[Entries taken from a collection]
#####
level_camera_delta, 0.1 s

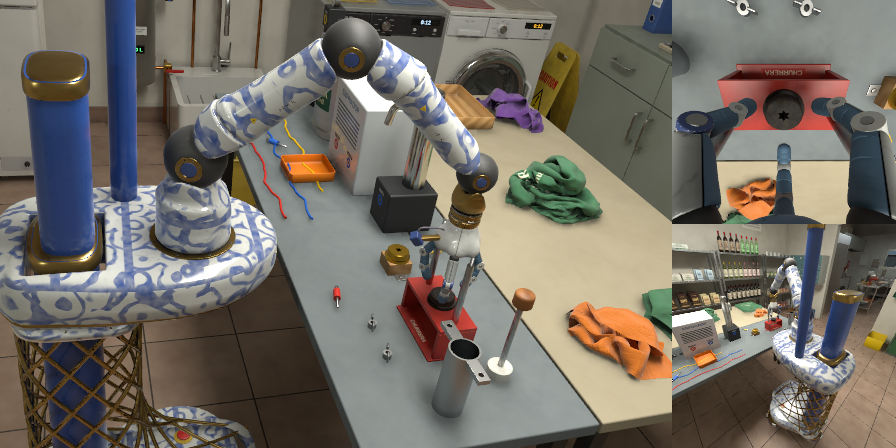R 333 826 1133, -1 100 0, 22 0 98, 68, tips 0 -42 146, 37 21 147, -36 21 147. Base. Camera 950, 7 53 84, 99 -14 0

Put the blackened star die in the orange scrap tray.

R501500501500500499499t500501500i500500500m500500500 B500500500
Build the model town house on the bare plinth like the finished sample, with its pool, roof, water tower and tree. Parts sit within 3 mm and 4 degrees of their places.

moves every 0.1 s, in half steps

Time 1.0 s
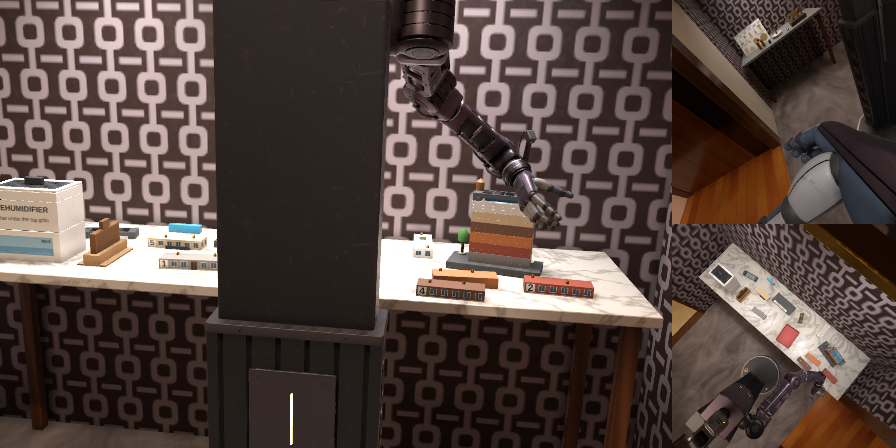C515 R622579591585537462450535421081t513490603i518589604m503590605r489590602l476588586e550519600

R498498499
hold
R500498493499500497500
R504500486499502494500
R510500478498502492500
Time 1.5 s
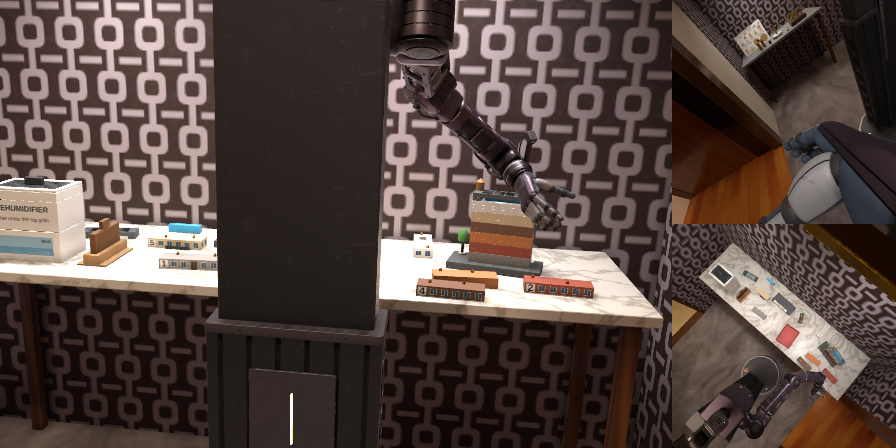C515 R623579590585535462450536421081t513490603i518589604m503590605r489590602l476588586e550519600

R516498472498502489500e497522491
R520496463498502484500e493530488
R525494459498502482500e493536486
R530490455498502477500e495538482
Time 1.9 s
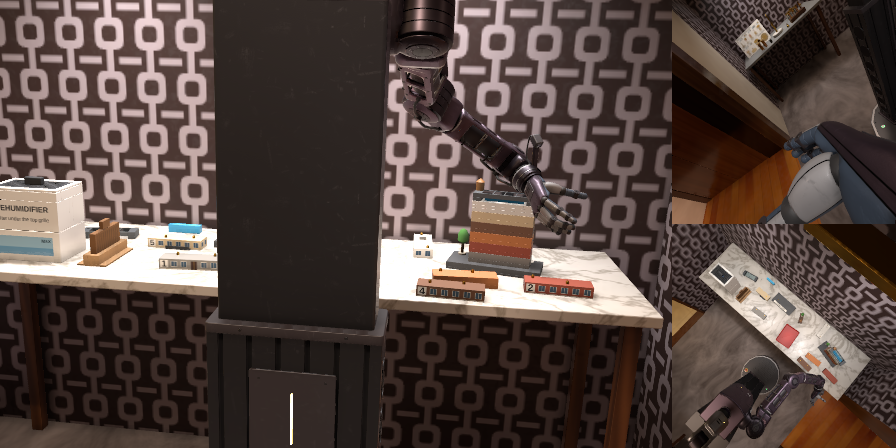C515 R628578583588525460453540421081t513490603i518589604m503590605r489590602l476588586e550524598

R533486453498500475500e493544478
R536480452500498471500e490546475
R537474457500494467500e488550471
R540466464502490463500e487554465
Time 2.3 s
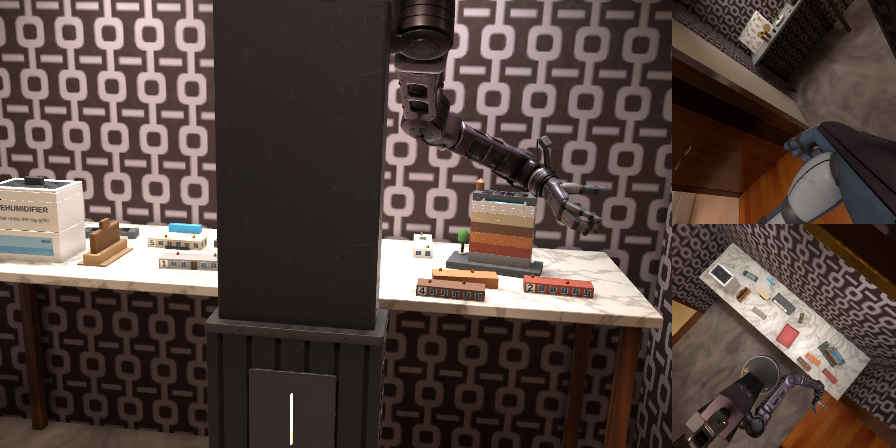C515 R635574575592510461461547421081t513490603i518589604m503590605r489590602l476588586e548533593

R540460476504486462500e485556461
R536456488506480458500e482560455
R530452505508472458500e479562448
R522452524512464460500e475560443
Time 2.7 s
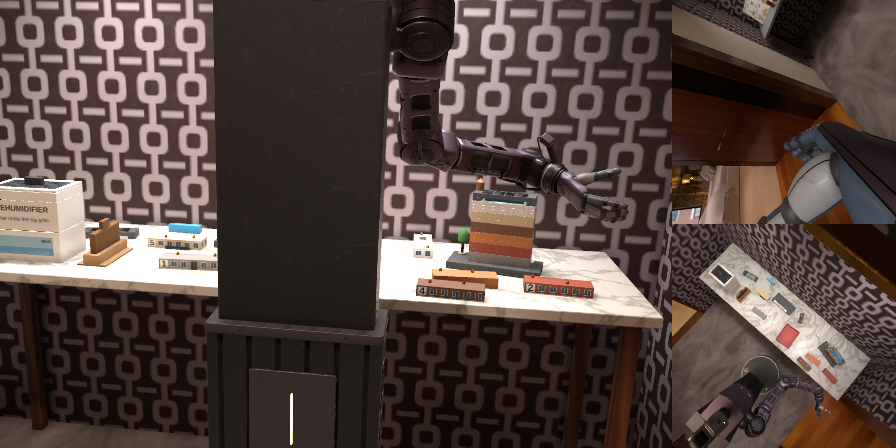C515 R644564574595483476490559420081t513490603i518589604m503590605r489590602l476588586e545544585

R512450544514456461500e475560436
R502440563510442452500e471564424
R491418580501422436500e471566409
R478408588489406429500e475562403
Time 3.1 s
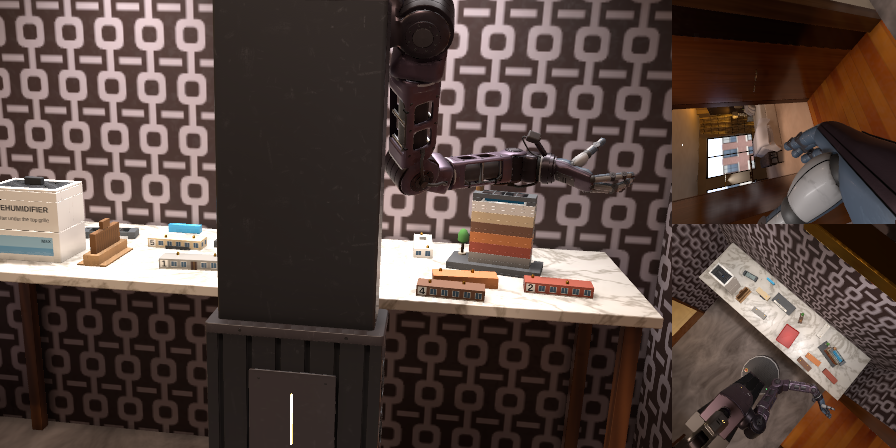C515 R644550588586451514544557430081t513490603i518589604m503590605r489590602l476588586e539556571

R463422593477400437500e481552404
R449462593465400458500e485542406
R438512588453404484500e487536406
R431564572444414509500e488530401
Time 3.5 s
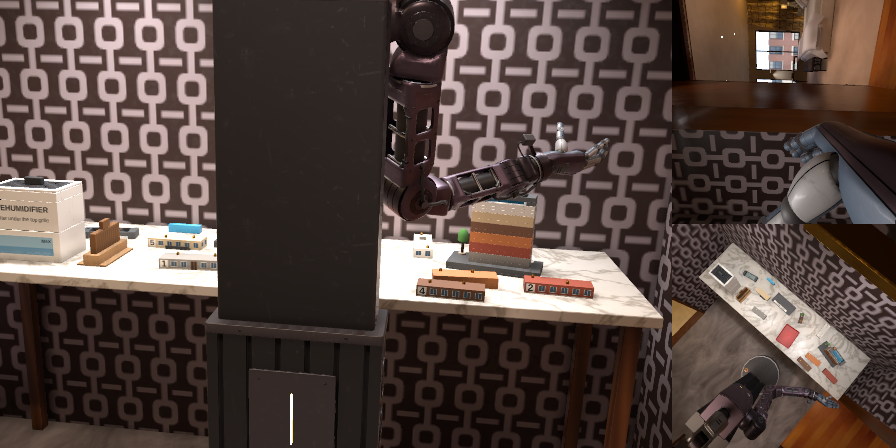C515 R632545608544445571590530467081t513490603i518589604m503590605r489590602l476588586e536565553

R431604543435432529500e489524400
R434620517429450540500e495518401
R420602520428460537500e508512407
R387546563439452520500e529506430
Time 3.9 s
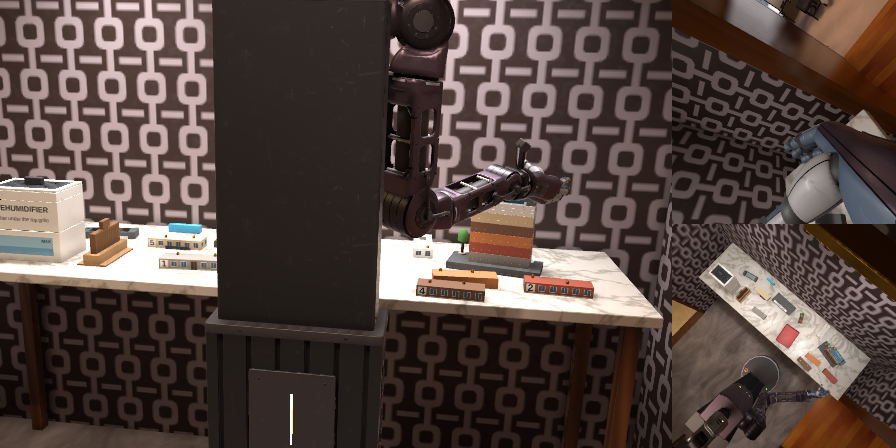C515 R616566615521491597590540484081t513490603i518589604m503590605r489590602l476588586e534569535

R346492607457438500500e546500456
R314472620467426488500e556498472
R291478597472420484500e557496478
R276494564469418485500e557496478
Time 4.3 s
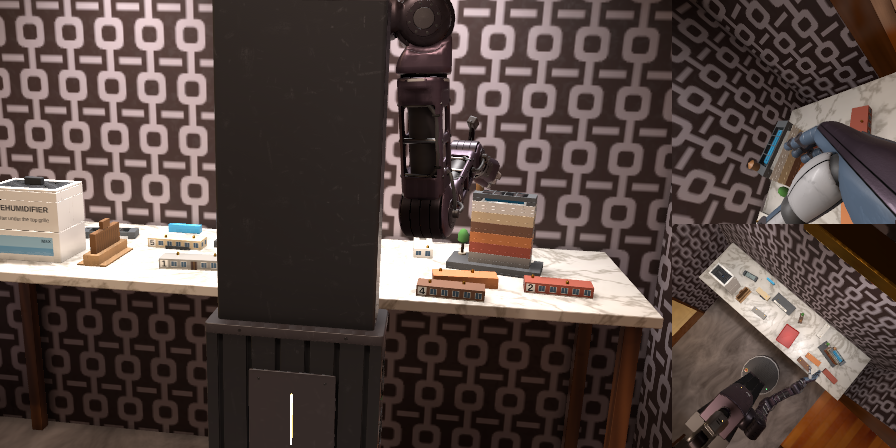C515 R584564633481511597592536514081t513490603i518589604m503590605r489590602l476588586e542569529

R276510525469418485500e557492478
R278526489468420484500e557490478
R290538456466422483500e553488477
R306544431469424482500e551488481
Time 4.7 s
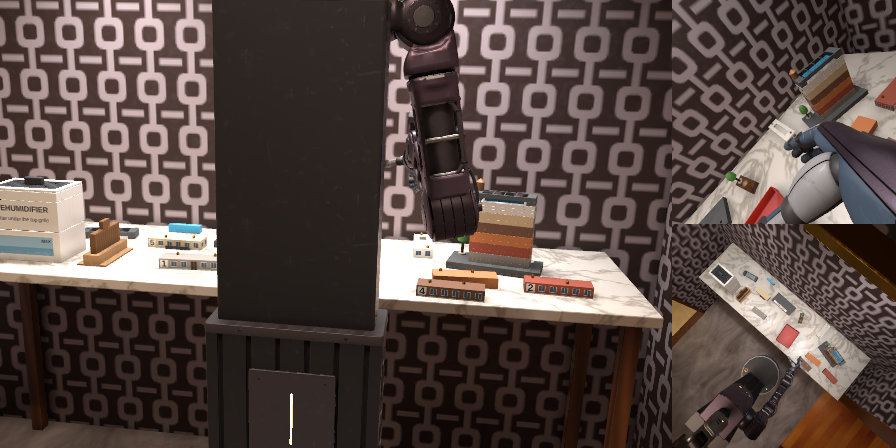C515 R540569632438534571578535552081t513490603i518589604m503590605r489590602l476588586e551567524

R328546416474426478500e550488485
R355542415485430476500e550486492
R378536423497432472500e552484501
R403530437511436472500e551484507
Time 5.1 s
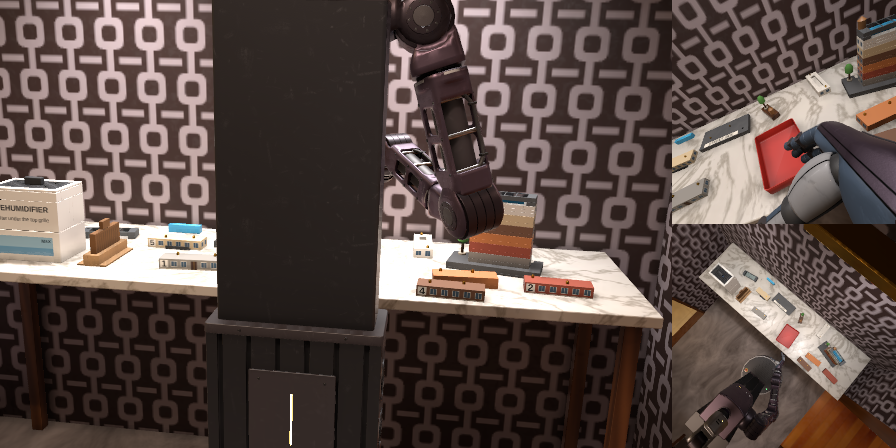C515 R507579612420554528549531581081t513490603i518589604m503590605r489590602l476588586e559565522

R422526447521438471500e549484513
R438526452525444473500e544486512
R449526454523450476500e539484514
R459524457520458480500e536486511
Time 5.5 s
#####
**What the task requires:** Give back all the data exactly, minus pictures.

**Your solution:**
level_camera_delta, 0.1 s

R 333 826 1133, -1 100 0, 22 0 98, 68, tips 0 -42 146, 37 21 147, -36 21 147. Base. Camera 950, 7 53 84, 99 -14 0

Put the blackened star die in the orange scrap tray.

R501500501500500499499t500501500i500500500m500500500 B500500500
Build the model town house on the bare plinth like the finished sample, with its pool, roof, water tower and tree. Parts sit within 3 mm and 4 degrees of their places.

moves every 0.1 s, in half steps

Time 1.0 s
C515 R622579591585537462450535421081t513490603i518589604m503590605r489590602l476588586e550519600

R498498499
hold
R500498493499500497500
R504500486499502494500
R510500478498502492500
Time 1.5 s
C515 R623579590585535462450536421081t513490603i518589604m503590605r489590602l476588586e550519600

R516498472498502489500e497522491
R520496463498502484500e493530488
R525494459498502482500e493536486
R530490455498502477500e495538482
Time 1.9 s
C515 R628578583588525460453540421081t513490603i518589604m503590605r489590602l476588586e550524598

R533486453498500475500e493544478
R536480452500498471500e490546475
R537474457500494467500e488550471
R540466464502490463500e487554465
Time 2.3 s
C515 R635574575592510461461547421081t513490603i518589604m503590605r489590602l476588586e548533593

R540460476504486462500e485556461
R536456488506480458500e482560455
R530452505508472458500e479562448
R522452524512464460500e475560443
Time 2.7 s
C515 R644564574595483476490559420081t513490603i518589604m503590605r489590602l476588586e545544585

R512450544514456461500e475560436
R502440563510442452500e471564424
R491418580501422436500e471566409
R478408588489406429500e475562403
Time 3.1 s
C515 R644550588586451514544557430081t513490603i518589604m503590605r489590602l476588586e539556571

R463422593477400437500e481552404
R449462593465400458500e485542406
R438512588453404484500e487536406
R431564572444414509500e488530401
Time 3.5 s
C515 R632545608544445571590530467081t513490603i518589604m503590605r489590602l476588586e536565553

R431604543435432529500e489524400
R434620517429450540500e495518401
R420602520428460537500e508512407
R387546563439452520500e529506430
Time 3.9 s
C515 R616566615521491597590540484081t513490603i518589604m503590605r489590602l476588586e534569535

R346492607457438500500e546500456
R314472620467426488500e556498472
R291478597472420484500e557496478
R276494564469418485500e557496478
Time 4.3 s
C515 R584564633481511597592536514081t513490603i518589604m503590605r489590602l476588586e542569529

R276510525469418485500e557492478
R278526489468420484500e557490478
R290538456466422483500e553488477
R306544431469424482500e551488481
Time 4.7 s
C515 R540569632438534571578535552081t513490603i518589604m503590605r489590602l476588586e551567524

R328546416474426478500e550488485
R355542415485430476500e550486492
R378536423497432472500e552484501
R403530437511436472500e551484507
Time 5.1 s
C515 R507579612420554528549531581081t513490603i518589604m503590605r489590602l476588586e559565522

R422526447521438471500e549484513
R438526452525444473500e544486512
R449526454523450476500e539484514
R459524457520458480500e536486511
Time 5.5 s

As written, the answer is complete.